Revisiting the old Marawi and the lake

Masiding Noor Yahya

Marawi is my hometown. I have grown up in the city since childhood. Although at times I was brought by my grandparents for business ventures to such cities as Butuan, I always came back to Lanao.

I spent years in enjoying taking bath in the fresh water lake, which at that time was the sweetest drinking water I ever knew. Throw a needle to the lake and you can clearly see it below of even six to ten feet deep.

During those days, every morning, I took with me a couple of water containers and paddled my awang (banca) a little far from the shore to be sure that water to fill my galloons was clean enough to drink, or for my mother to use for cooking, or washing dish or clothes and other chores which needed water.

Even our neighbors got their drinking water from the lake shore of our barangay in Raya Madaya.

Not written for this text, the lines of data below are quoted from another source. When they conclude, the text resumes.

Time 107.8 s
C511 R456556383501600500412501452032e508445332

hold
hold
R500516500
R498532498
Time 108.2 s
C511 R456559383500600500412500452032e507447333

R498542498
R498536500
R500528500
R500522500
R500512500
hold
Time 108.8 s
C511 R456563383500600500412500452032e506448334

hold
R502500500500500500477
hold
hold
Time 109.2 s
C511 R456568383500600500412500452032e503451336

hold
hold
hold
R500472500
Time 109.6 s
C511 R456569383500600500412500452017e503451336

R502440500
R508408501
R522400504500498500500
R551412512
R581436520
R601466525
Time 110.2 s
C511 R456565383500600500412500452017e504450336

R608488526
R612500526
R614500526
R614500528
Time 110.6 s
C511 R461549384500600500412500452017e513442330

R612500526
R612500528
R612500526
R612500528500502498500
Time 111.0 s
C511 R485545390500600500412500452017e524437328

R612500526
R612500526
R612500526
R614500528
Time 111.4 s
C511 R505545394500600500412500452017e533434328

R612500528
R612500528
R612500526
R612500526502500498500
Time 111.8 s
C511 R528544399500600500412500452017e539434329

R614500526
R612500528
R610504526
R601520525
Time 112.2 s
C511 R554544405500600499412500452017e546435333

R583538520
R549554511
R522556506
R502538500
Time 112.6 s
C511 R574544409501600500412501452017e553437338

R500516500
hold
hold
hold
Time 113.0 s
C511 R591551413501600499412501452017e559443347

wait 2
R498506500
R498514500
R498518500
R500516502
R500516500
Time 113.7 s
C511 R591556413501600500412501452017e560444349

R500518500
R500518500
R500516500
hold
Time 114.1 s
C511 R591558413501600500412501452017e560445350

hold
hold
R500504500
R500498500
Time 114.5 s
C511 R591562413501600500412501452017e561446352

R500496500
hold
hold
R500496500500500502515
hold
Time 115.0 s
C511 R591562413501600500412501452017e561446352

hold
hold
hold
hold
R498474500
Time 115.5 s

Top water was a luxury, but who cared? Ranao gave us everything and that was why we were so proud to be called Meranaos because we are the people of Ranao — or Lake — our lake, the best, and incomparable, that only us had the right to enjoy what it used to give us: when there was no Napocor, nor Transco, nor power plants, nor institutional loggers yet; when there was no alien or migrant interference which killed our tropical fishes and replaced them with such undesired Katulong, Katipa, or even Tilapiya.

We were proud we owned the Ranao, our lake.

Now, many of us, especially the young ones, feel somehow uncomfortable when they are called Meranaos. Ironical, isn’t it?

Perhaps, they feel embarrassed of the degraded lake now which is sometimes sarcastically called biggest toilet on earth (I beg your pardon for the blatant term) because the people no longer care for their environment and make the lake a big garbage bin and toilet. What a sigh!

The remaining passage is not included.